In a case of dueling phone call news releases, the Biden team spoke of being candid with Chinese Xi Jinping about Taiwan and other issues during a two-hour exchange.

The Chinese report on the phone call has Xi warning Biden over Taiwan, saying “Play with fire and you will get burned.”

It should not surprise us that a Biden version of events has just a passing acquaintance with reality. Biden has fudged his academic credentials, has plagiarized the work of others, has told and retold a questionable story about facing down a gang leader and, more recently, has given reports of interactions with Putin that differ greatly from Putin’s versions.

Currently the Biden regime is trying to redefine what constitutes an economic recession after the U.S. has suffered two consecutive quarters of economic contraction, which heretofore had been the classic definition of a recession.

An ally in the spin has been Yellen, whose credibility on things economic should be viewed in the context of her time as head of the Federal Reserve, during which she repeatedly asserted inflation was not a concern despite rapid expansion of the money supply.

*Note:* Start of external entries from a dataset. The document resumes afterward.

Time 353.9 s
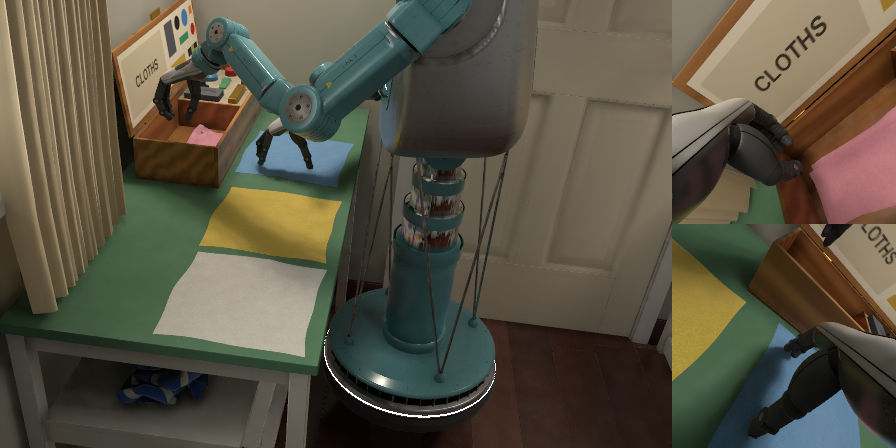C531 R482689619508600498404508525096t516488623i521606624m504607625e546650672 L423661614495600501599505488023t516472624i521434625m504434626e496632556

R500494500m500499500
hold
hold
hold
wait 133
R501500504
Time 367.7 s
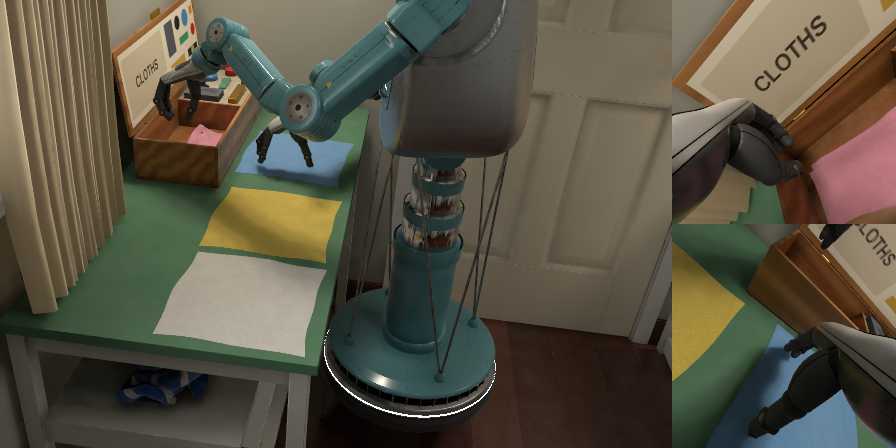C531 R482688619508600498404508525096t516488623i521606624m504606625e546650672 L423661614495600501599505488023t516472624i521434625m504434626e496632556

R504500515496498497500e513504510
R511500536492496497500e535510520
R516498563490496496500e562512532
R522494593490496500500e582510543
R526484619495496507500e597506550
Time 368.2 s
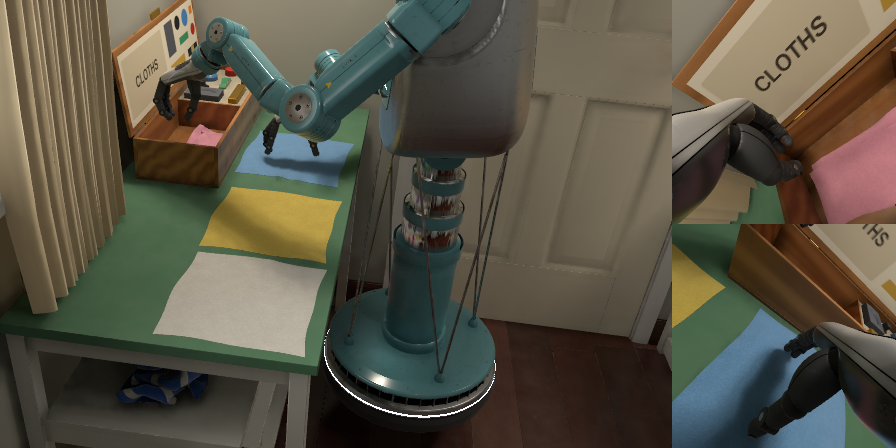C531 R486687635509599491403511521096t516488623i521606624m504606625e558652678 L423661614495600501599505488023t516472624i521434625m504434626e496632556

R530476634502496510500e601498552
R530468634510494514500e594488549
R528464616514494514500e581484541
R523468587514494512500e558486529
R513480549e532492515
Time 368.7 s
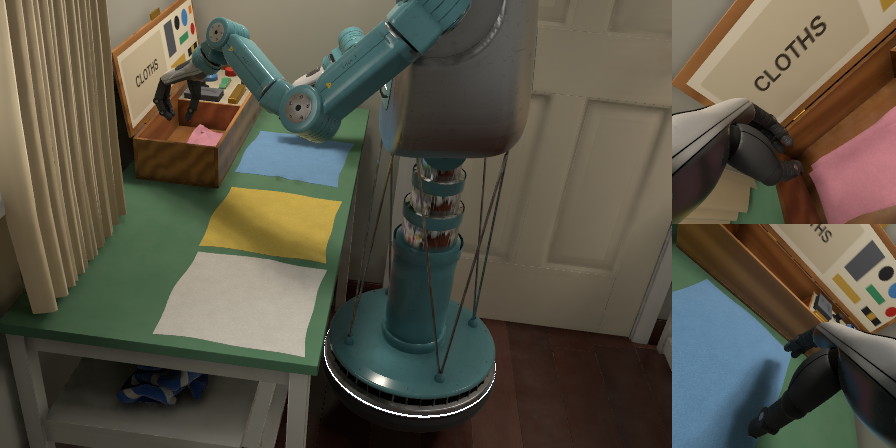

Yellen has since been forced to admit she got it totally wrong on inflation, a major concession when that was a prime focus in her prior job.

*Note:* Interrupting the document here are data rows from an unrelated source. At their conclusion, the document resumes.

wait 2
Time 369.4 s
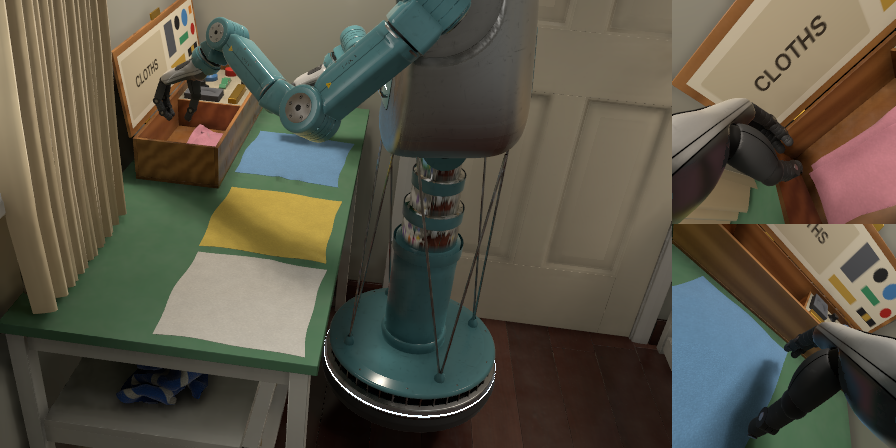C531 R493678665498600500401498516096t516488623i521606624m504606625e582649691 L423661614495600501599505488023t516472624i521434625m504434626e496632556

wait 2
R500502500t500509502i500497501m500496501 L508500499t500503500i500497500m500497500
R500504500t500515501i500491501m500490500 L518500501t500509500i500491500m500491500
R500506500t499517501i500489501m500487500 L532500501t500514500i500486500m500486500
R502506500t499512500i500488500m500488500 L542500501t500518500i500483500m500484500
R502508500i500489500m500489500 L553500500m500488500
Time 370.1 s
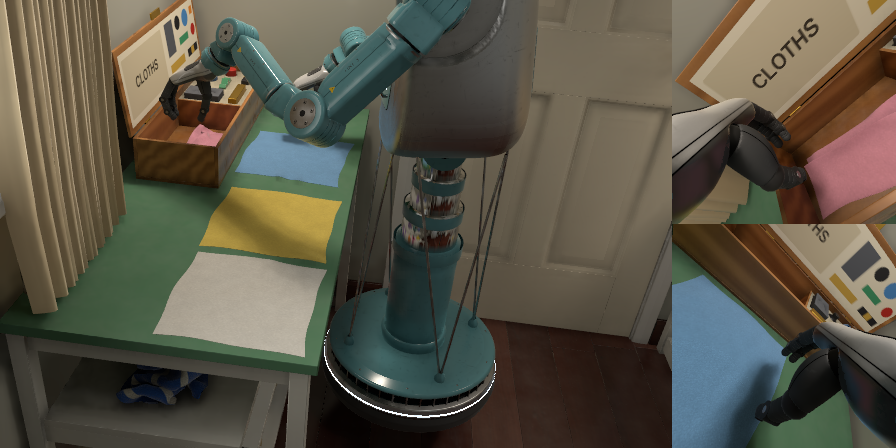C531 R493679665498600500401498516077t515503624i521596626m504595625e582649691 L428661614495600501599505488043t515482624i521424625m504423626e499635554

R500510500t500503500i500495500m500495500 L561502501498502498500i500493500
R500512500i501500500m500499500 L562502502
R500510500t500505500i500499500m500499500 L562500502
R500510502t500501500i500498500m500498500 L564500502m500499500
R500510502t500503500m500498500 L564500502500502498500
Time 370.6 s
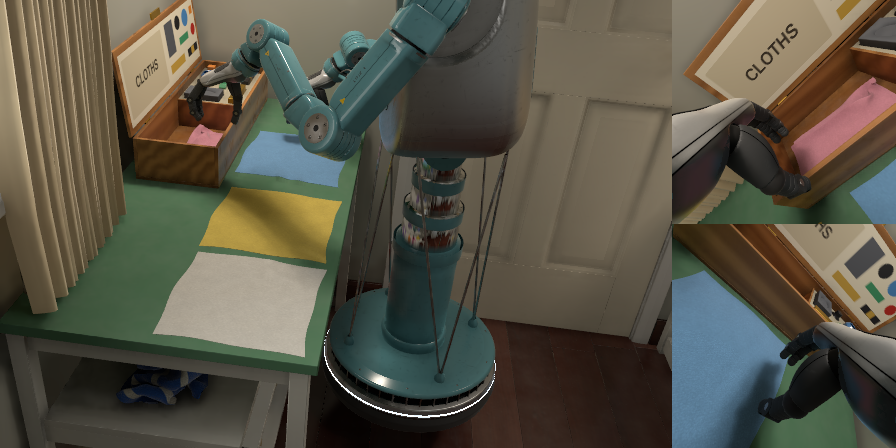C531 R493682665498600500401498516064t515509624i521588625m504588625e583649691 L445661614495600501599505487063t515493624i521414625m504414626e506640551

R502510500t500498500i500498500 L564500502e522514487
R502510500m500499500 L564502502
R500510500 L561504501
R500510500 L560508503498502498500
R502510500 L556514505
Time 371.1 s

It’s a natural progression that Yellen would build on that legacy of error by trying to insist the U.S. is not in an economic recession.

Trading Biden and Yellen to someone, anyone, can’t hurt and could help.

Let us borrow from the reasoning of former Pirates general manager Branch Rickey, who ended up trading away Ralph Kiner, the National League’s top home run hitter in 1952, during the 1953 season.

Rickey told Kiner during bitter contract negotiations “We finished in last place with you. We can finish in last place without you.”

The United States can struggle terribly with or without Biden and Yellen, but just maybe replacements might do better.